Now we can find the derivative of the unit tangent vector ???T'(t)???. We’ll need to use quotient rule to find the derivatives of the coefficients on ???\bold i???, ???\bold j???, and ???\bold k???.
???T'(t)=\frac{(0)\sqrt{t^2+5}-(2)\left[\frac12\left(t^2+5\right)^{-\frac12}(2t)\right]}{\left(\sqrt{t^2+5}\right)^2}\bold i+\frac{(1)\sqrt{t^2+5}-(t)\left[\frac12\left(t^2+5\right)^{-\frac12}(2t)\right]}{\left(\sqrt{t^2+5}\right)^2}\bold j???
???+\frac{(0)\sqrt{t^2+5}-(1)\left[\frac12\left(t^2+5\right)^{-\frac12}(2t)\right]}{\left(\sqrt{t^2+5}\right)^2}\bold k???
???T'(t)=\frac{-2t\left(t^2+5\right)^{-\frac12}}{t^2+5}\bold i+\frac{\sqrt{t^2+5}-t^2\left(t^2+5\right)^{-\frac12}}{t^2+5}\bold j+\frac{-t\left(t^2+5\right)^{-\frac12}}{t^2+5}\bold k???
???T'(t)=-\frac{2t}{\left(t^2+5\right)^\frac32}\bold i+\frac{\sqrt{t^2+5}-\frac{t^2}{\sqrt{t^2+5}}}{t^2+5}\bold j-\frac{t}{\left(t^2+5\right)^\frac32}\bold k???
???T'(t)=-\frac{2t}{\left(t^2+5\right)^\frac32}\bold i+\frac{\frac{t^2+5}{\sqrt{t^2+5}}-\frac{t^2}{\sqrt{t^2+5}}}{t^2+5}\bold j-\frac{t}{\left(t^2+5\right)^\frac32}\bold k???
???T'(t)=-\frac{2t}{\left(t^2+5\right)^\frac32}\bold i+\frac{\frac{t^2+5-t^2}{\sqrt{t^2+5}}}{t^2+5}\bold j-\frac{t}{\left(t^2+5\right)^\frac32}\bold k???

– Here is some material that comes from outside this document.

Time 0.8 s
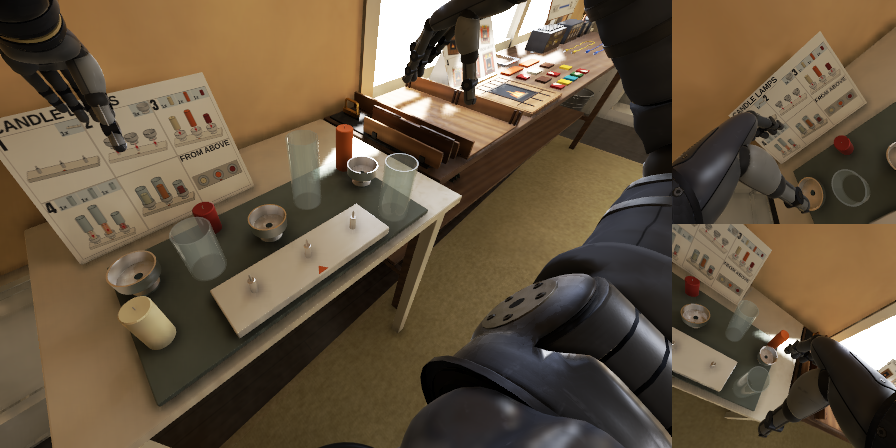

???T'(t)=-\frac{2t}{\left(t^2+5\right)^\frac32}\bold i+\frac{\frac{5}{\sqrt{t^2+5}}}{t^2+5}\bold j-\frac{t}{\left(t^2+5\right)^\frac32}\bold k???
???T'(t)=-\frac{2t}{\left(t^2+5\right)^\frac32}\bold i+\frac{5}{\left(t^2+5\right)^\frac32}\bold j-\frac{t}{\left(t^2+5\right)^\frac32}\bold k???
Then we’ll find the magnitude of the derivative of the unit tangent vector ???\left|T'(t)\right|???.
???\left|T'(t)\right|=\sqrt{\left[T'(t)_1\right]^2+\left[T'(t)_2\right]^2+\left[T'(t)_3\right]^2}???
???\left|T'(t)\right|=\sqrt{\left[-\frac{2t}{\left(t^2+5\right)^\frac32}\right]^2+\left[\frac{5}{\left(t^2+5\right)^\frac32}\right]^2+\left[-\frac{t}{\left(t^2+5\right)^\frac32}\right]^2}???
???\left|T'(t)\right|=\sqrt{\frac{4t^2}{\left(t^2+5\right)^3}+\frac{25}{\left(t^2+5\right)^3}+\frac{t^2}{\left(t^2+5\right)^3}}???
???\left|T'(t)\right|=\sqrt{\frac{5t^2+25}{\left(t^2+5\right)^3}}???
???\left|T'(t)\right|=\sqrt{\frac{5\left(t^2+5\right)}{\left(t^2+5\right)^3}}???
???\left|T'(t)\right|=\sqrt{\frac{5}{\left(t^2+5\right)^2}}???
???\left|T'(t)\right|=\frac{\sqrt{5}}{t^2+5}???
Finally we can solve for the curvature ???\kappa(t)??? of the vector function
???\kappa(t)=\frac{\left|T'(t)\right|}{\left|r'(t)\right|}???
???\kappa(t)=\frac{\frac{\sqrt{5}}{t^2+5}}{2\sqrt{t^2+5}}???
???\kappa(t)=\frac{\sqrt{5}}{2\left(t^2+5\right)^\frac32}???
This is the curvature of the vector function.